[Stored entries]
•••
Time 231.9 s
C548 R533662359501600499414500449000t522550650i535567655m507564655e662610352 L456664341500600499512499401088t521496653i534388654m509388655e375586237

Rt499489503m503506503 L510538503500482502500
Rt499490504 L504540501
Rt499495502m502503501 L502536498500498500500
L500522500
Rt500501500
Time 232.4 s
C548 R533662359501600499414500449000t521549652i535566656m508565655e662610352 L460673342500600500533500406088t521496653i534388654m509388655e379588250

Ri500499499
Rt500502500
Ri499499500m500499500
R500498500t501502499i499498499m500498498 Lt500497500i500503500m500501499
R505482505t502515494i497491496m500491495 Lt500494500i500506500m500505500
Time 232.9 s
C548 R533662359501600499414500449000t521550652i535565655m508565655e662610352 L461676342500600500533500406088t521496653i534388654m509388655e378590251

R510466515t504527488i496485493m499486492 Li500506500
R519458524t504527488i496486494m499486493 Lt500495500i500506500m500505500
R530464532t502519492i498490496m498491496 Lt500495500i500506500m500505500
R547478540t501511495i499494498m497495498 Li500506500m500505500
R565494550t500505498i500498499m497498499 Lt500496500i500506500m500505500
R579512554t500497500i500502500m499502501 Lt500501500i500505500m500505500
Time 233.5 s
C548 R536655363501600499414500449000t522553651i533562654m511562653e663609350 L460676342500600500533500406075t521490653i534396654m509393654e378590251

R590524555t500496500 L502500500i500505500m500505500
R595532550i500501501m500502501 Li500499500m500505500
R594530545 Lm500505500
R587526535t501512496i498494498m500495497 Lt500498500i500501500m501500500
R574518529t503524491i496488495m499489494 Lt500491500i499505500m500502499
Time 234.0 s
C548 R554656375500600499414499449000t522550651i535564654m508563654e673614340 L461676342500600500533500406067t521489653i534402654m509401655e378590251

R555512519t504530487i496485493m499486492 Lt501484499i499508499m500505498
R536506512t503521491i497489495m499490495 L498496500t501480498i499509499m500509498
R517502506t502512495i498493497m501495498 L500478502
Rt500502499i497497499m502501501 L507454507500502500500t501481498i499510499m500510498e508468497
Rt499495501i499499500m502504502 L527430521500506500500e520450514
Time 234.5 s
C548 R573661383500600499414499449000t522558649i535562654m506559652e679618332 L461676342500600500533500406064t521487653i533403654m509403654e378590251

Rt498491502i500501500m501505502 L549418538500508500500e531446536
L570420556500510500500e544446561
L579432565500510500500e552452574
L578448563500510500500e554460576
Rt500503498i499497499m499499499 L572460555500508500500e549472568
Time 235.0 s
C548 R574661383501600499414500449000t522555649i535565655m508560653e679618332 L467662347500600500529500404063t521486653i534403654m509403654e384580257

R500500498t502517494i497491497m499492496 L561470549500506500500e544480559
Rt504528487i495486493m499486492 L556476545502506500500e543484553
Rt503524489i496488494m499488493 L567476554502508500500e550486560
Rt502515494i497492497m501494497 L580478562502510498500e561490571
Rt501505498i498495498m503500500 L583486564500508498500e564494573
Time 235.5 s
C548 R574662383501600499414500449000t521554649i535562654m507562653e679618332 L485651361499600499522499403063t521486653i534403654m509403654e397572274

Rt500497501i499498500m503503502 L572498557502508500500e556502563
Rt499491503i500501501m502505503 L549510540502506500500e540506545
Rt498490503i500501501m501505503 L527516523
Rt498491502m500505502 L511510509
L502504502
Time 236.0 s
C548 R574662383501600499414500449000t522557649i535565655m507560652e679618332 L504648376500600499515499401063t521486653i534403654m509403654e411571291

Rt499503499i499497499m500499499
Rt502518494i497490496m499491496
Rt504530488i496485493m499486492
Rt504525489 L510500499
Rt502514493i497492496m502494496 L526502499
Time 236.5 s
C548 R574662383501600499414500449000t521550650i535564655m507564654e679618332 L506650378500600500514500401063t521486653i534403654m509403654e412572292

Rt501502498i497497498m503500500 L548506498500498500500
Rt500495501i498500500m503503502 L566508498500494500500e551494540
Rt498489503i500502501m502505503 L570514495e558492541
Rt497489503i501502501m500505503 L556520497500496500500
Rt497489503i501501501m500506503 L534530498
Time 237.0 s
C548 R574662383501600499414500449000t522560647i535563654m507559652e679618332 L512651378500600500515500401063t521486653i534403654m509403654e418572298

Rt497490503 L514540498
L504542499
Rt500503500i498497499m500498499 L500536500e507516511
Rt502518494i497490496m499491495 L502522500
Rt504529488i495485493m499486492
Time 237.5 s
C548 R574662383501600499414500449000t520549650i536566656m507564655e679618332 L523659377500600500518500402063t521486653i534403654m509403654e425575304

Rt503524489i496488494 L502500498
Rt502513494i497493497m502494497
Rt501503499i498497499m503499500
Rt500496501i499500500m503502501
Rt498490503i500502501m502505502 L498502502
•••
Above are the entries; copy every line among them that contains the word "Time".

Time 231.9 s
Time 232.4 s
Time 232.9 s
Time 233.5 s
Time 234.0 s
Time 234.5 s
Time 235.0 s
Time 235.5 s
Time 236.0 s
Time 236.5 s
Time 237.0 s
Time 237.5 s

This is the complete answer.